これは、和尚の講和の中の一説ですが、翻訳していたのですが、そのファイルがなくなってしまって、私の記憶の中だけにあるお話です。
「昔、ある王様が栄華を極め、贅を尽くしていました。そこに、王様が信頼し、尊敬していたスーフィーの聖者から箱に入った贈り物が届きました。ただし、箱は生命に危険が迫ったときだけ開けるように、聖者から伝言されていました。箱を開けたい誘惑を抑え、いつしか年月が経ちましたが、王様は約束を守り、その箱を開けることはなく、その贈り物のことも忘れていましたが、あるとき、隣国との領土争いが起こり、戦争になり、王様が最前線で指揮を執ることになったとき、王様はあの箱のことを思い出しました。万が一、わが軍が負け、私の身に死が迫るかも知れまい。そこで、前線にその箱を持っていくことにしました。

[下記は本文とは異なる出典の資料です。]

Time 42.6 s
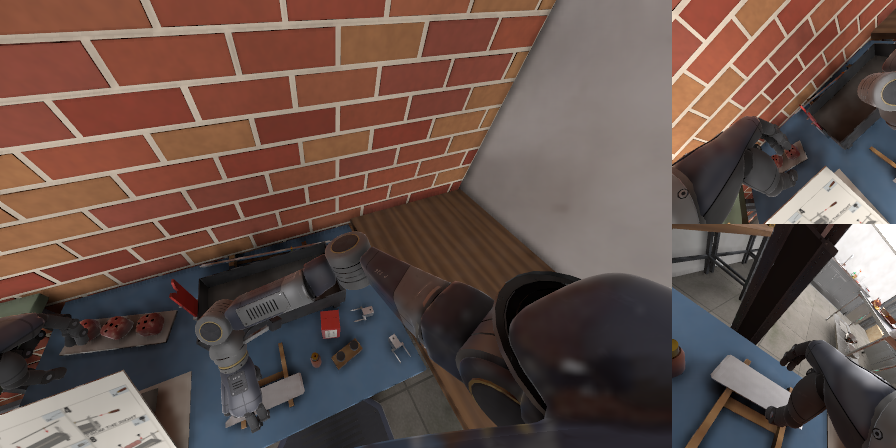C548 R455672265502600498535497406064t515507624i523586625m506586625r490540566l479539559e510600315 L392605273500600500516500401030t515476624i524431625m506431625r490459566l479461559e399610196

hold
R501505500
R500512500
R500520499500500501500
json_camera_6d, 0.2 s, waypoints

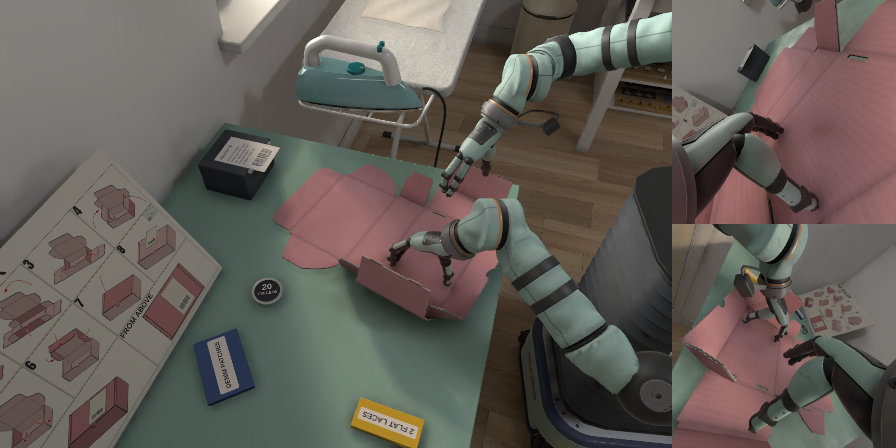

案の定、部下が殺され、自分も追い詰められ、もうそこまで敵軍が迫り、敵の馬の足音が、岩場に身を潜めていた王様に聞こえ、死を覚悟した瞬間、あの箱のことが思い出されました。そうだ、聖者がいっていた時が来た。この箱を開けよう。いつも胸元にしまっていた箱を開けました。そこには薄っぺらい紙が入っており、なにやら文字か書かれていました。そこには{これもまた過ぎ去ってゆく}と書かれてありました。王様は深く悟るものがありました。そして、敵の馬の足音は王様から遠ざかり、王様は部下に助けられ、戦にも勝利し、無事お城へと戻ることができたのでした。その凱旋パレードで、王様の心の中には{これもまた過ぎ去ってゆく、人生も世界もただ夢のように現れて消えてゆくだけ}という響きがマントラのように心の中でこだまし、その後、どんなことにも執着がなくなり、動揺することなく、大王となって、多くの民に愛され、敬われ、天寿を全うしたのだった」
この人生に起こるすべてのこと・・病気、貧乏、苦しみ、悲しみ、寂しさ、不安、幸せ、喜び、戦争、勝利、敗北、当選、落選、複雑な人間関係、結婚、離婚、再婚・・・
みーんな{現れては過ぎ去り、消えてゆくだけ}
消えないのは自己の本心、鏡のような意識だけ
王様からそんなことを学んだのでした。